Quote from: grumbler on July 27, 2013, 02:57:43 PM
In fact, the lowest Pac 12 school (WSU) is down at 328, which I believe is below the level of human mentation.

Plausible...the students there have been known to riot over access to beer.

Savonarola

QuoteCourt: Cooley Law grads can't sue over tuition, jobs
Ed White
Associated Press

Detroit —Today's lesson: Are graduates of the largest Michigan law school entitled to a tuition refund if they don't find satisfactory jobs? Not according to a federal appeals court.

The court ruled Tuesday in a case involving a dozen unhappy graduates from Thomas M. Cooley Law School, which has campuses across Michigan and in Tampa, Fla.

The graduates claimed they were fooled by rosy employment statistics published by the school. The appeals court, however, said Michigan's consumer protection law doesn't apply, and the graduates put too much reliance on Cooley's job survey of other graduates.

The 6th U.S. Circuit Court of Appeals, 3-0, affirmed a similar decision by a federal judge in Grand Rapids.

"Our survey was reported accurately, not fraudulently. That's the bottom line of the case," said James Thelen, Cooley's general counsel.

The graduates who sued Cooley said they had difficulty finding full-time, paid jobs. Shane Hobbs of Pennsylvania graduated in 2010 but has worked as a substitute teacher and at a golf course. Danny Wakefield of Utah graduated in 2007 but ended up managing the delivery of phone books, according to the 6th Circuit decision.

The Cooley graduates accused the school of fraud by reporting in 2010 that 76 percent of graduates were employed within nine months. The graduates claimed that should be interpreted as full-time positions requiring a law degree. But it actually included jobs outside law.

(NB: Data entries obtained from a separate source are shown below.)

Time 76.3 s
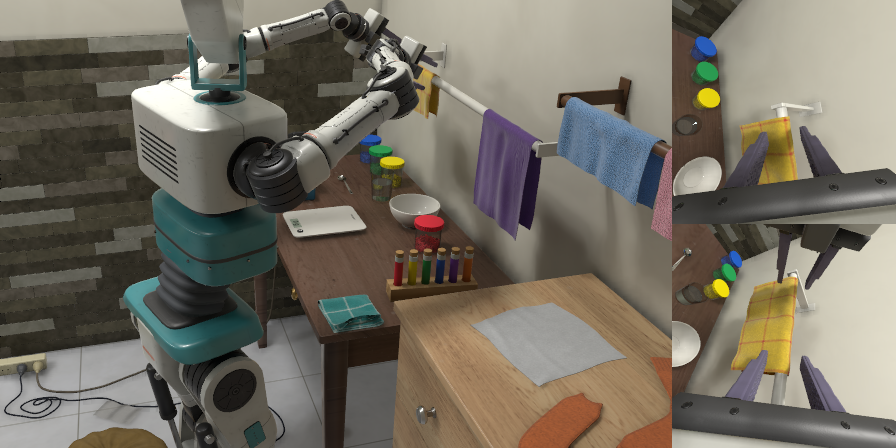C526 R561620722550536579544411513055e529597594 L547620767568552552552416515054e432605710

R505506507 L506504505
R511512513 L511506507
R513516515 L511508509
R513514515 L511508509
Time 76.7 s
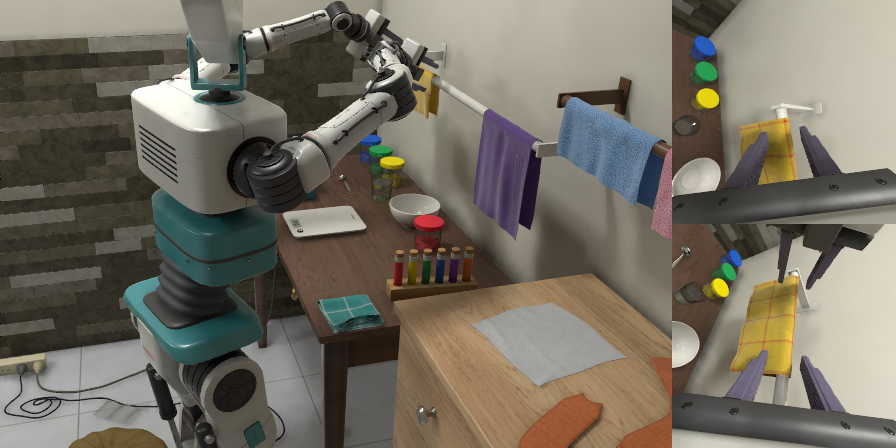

The appeals court said it wasn't fraud because it wasn't false. The survey listed the number of graduates in private law practice, government, academia and business.

"I completely disagree that we were painting a rosy picture," Thelen said. "They never bothered to call us and ask what the 76 percent meant."

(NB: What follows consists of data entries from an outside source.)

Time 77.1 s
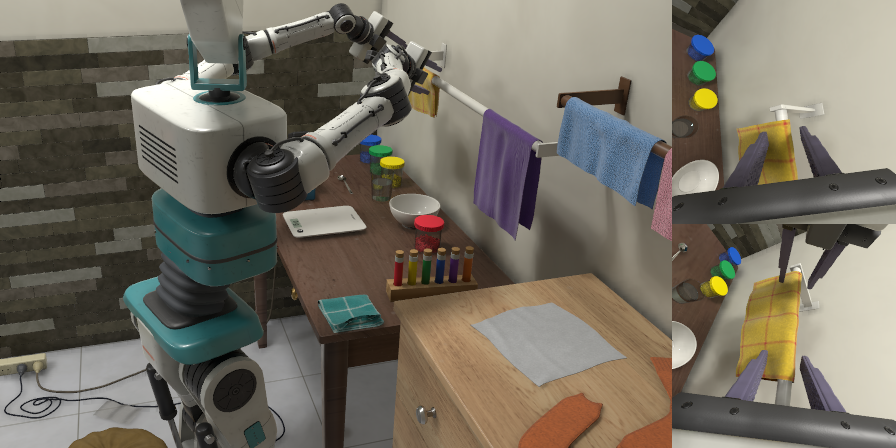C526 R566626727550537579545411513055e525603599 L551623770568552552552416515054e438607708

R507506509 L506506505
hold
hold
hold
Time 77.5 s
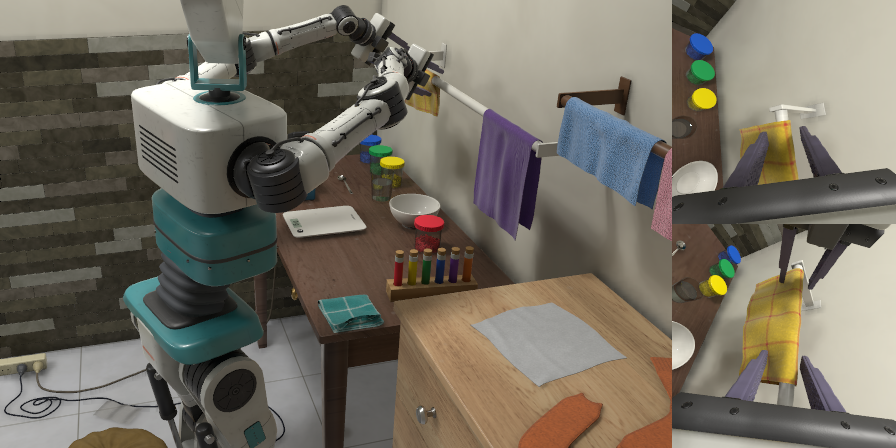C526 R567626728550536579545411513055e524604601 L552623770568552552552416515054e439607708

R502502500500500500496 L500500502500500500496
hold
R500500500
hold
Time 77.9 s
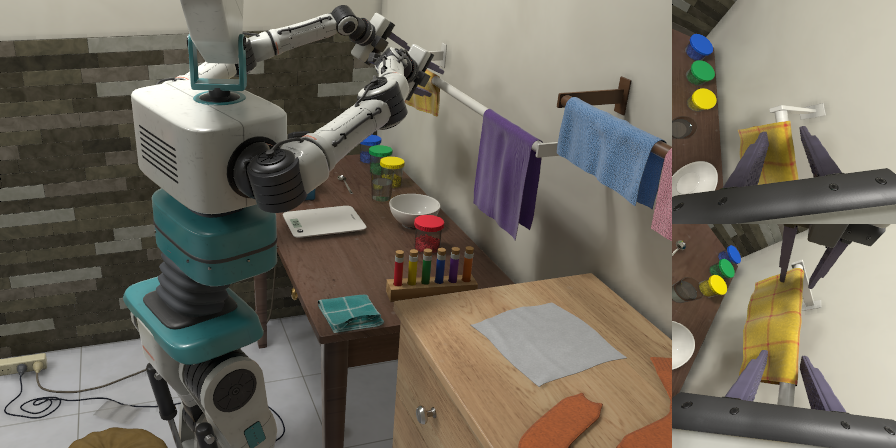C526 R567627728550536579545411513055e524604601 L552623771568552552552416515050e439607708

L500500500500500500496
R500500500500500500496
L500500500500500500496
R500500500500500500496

Cooley's tuition ranges from $34,800 a year for 24 credits to $43,500 for 30 credits. It's slightly less expensive after the first 30 credits.

Despite the defeat, an attorney who represented the graduates, Jesse Strauss, believes the lawsuit and similar ones against other schools have improved how job surveys are reported to students. The American Bar Association, for example, has told schools to provide more information about how many graduates are in jobs that require a law degree.

"There's been a general discussion about the value of a law degree. That discussion wasn't in the mainstream before," Strauss said.


From The Detroit News: http://www.detroitnews.com/article/20130730/SCHOOLS/307300111#ixzz2aejdhNaZ

Unless your career goal was to harvest sugarcane, you really should have known better than to go to a place called "Cooley Law."
In Italy, for thirty years under the Borgias, they had warfare, terror, murder and bloodshed, but they produced Michelangelo, Leonardo da Vinci and the Renaissance. In Switzerland, they had brotherly love, they had five hundred years of democracy and peace—and what did that produce? The cuckoo clock

Zanza

Quote from: The Minsky Moment on July 29, 2013, 03:56:13 PM
It's like ranking the best food and saying: (1) ribeye steak, (2) creme brulee
That sounds fairly reasonable.  :P

CountDeMoney

QuoteMillennials, in Their Parents' Basements

Last year, a record 36 percent of people 18 to 31 years old — roughly the age range of the generation nicknamed the millennials — were living in their parents' homes, according to a new Pew Research Center analysis of Census Bureau data. That compares to 32 percent of their same-aged counterparts in 2007, the year the recession began.